Heldin, il mago del Papa, racconta in un libro il suo rapporto con Francesco  

«Mio papà Giuseppe è stato un agente teatrale per circa quarant’anni e io fin da piccolo ero affascinato da questo mondo. Tra le varie discipline del mondo dello spettacolo che giravano attorno al lavoro di mio padre, ero sempre di più incantato dai vari prestigiatori illusionisti che lavoravano con mio padre come Silvan, Tony Binarelli ed altri. All’età di 6/7 anni ho iniziato a studiare dei giochi di prestigio su alcuni manuali e a 10 anni per la prima volta ho calcato un palcoscenico, con un’evidente emozione che determinò l’inizio di un percorso artistico»: così torna col ricordo ai suoi esordi il Mago Heldin, che ha da poco dato alle stampe il libro “Sorridere e giocare fa bene al cuore (tutto quello che è avvenuto a 30 cm dal Papa)”. 

Magia e impegno sociale hanno sempre contraddistinto la tua vita….

Ricordo quando il mio amico Fabrizio Frizzi (felice memoria), mi fece capire come si fa la vera beneficenza e quanta gioia regala dentro. Sono una persona molto disponibile verso il prossimo e se posso fare qualcosa, mi dà gioia farla. Una frase storica di P.T. Barnum è il mio motto, sia sulla scena che nella vita privata: “L’Arte più nobile è quella di rendere gli altri felici”

Raffaella Carrà, Fabrizio Frizzi, oltre a questi personaggi quali figure sono state determinanti nella tua carriera?

Decisamente anche Pietro Garinei, Gino Landi e Michele Guardi. Con Pietro ho imparato quanto è importante la formazione artistica a 360° e quindi ho approfondito il canto, il ballo e la recitazione tirando fuori (come diceva lui), un artista completo, Gino e’ sempre stato per me un punto di riferimento per qualsiasi decisione professionale, attraverso Michele Guardi ho avuto la possibilità di imparare cosa vuol dire lavorare in uno studio televisivo. 

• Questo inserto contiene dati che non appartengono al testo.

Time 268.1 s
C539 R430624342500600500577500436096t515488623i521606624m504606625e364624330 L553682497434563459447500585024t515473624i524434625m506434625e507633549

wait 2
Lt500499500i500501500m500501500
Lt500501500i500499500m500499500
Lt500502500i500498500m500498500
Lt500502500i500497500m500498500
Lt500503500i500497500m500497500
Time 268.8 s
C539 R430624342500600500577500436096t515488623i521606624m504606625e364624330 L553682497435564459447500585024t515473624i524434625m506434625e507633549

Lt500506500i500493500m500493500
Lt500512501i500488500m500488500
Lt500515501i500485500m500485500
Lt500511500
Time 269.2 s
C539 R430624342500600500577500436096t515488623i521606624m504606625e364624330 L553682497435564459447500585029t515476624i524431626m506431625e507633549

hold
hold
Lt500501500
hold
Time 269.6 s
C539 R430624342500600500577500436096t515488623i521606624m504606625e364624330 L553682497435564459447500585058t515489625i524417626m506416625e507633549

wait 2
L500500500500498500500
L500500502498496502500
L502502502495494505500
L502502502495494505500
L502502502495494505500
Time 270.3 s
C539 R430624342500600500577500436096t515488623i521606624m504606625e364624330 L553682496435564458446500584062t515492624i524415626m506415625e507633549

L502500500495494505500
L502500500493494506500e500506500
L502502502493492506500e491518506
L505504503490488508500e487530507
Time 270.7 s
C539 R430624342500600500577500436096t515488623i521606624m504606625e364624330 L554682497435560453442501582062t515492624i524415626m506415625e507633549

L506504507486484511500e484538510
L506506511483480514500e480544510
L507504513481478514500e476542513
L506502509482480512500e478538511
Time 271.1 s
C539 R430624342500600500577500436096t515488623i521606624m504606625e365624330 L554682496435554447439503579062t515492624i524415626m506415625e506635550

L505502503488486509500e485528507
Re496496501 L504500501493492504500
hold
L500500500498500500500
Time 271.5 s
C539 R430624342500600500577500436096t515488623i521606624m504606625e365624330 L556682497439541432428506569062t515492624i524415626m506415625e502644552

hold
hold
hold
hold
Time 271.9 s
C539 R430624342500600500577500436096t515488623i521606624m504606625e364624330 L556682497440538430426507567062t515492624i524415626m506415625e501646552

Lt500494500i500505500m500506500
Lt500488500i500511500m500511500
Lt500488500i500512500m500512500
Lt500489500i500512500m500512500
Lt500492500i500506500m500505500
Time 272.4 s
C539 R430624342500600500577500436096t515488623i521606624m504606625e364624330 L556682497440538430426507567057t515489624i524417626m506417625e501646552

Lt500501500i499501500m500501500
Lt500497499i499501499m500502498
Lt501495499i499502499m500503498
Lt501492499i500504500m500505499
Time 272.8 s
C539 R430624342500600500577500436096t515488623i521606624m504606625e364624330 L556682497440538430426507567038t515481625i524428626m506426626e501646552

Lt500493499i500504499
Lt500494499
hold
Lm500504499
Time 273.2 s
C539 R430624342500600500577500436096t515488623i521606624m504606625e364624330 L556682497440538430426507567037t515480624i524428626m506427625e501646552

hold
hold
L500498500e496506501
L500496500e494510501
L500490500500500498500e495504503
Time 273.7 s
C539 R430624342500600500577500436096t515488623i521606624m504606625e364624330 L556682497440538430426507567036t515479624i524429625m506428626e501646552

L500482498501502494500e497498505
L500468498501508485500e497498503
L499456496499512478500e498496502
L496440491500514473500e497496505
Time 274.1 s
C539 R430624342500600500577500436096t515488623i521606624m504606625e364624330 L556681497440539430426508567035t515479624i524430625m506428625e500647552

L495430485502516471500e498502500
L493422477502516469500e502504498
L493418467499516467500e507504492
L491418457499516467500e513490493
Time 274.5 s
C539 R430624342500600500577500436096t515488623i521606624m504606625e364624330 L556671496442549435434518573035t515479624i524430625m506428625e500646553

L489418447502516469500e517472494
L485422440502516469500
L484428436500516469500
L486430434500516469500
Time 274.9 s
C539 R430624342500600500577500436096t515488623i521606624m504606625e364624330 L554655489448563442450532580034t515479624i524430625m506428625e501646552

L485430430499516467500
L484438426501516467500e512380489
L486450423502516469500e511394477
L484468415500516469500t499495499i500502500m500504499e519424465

Sei definito il mago del Papa, come mai?

Ormai è risaputo, dopo quell’evento unico al mondo, ho una piacevole etichetta quando si parla di me, cioè quella di essere stato l’unico illusionista ad aver divertito e coinvolto Papa Francesco in un numero di magia trasmesso in mondovisione. Ricordo ancora l’emozione e soprattutto i suoi occhi divertiti a 30 cm da me. Come gli occhi di un bambino che cerca di scoprire il trucco. Su quella esperienza, ho scritto un libro edito da Santelli con la prefazione di Michele Cucuzza già disponibile in libreria. Presto avrò un’udienza privata con il Santo Padre per donare la prima copia di stampa che al momento è custodita all’interno di un cofanetto. Non vedo l’ora di emozionarmi nuovamente, ma questa volta mi tremeranno meno le gambe, perché avrò al mio fianco Alessandra Graziosi, responsabile per l’Italia della Fondazione Pontificia di Papa Francesco “Scholas Occurrente” alla quale devolvo parte del ricavato dal libro. 

E poi, cosa prepari?

Come ogni anno allestisco un mio nuovo Show da portare in giro per i teatri d’Italia e ad eventi vari: assieme alle mie ballerine e a un pizzico di magia, regaliamo emozioni al pubblico che ci segue.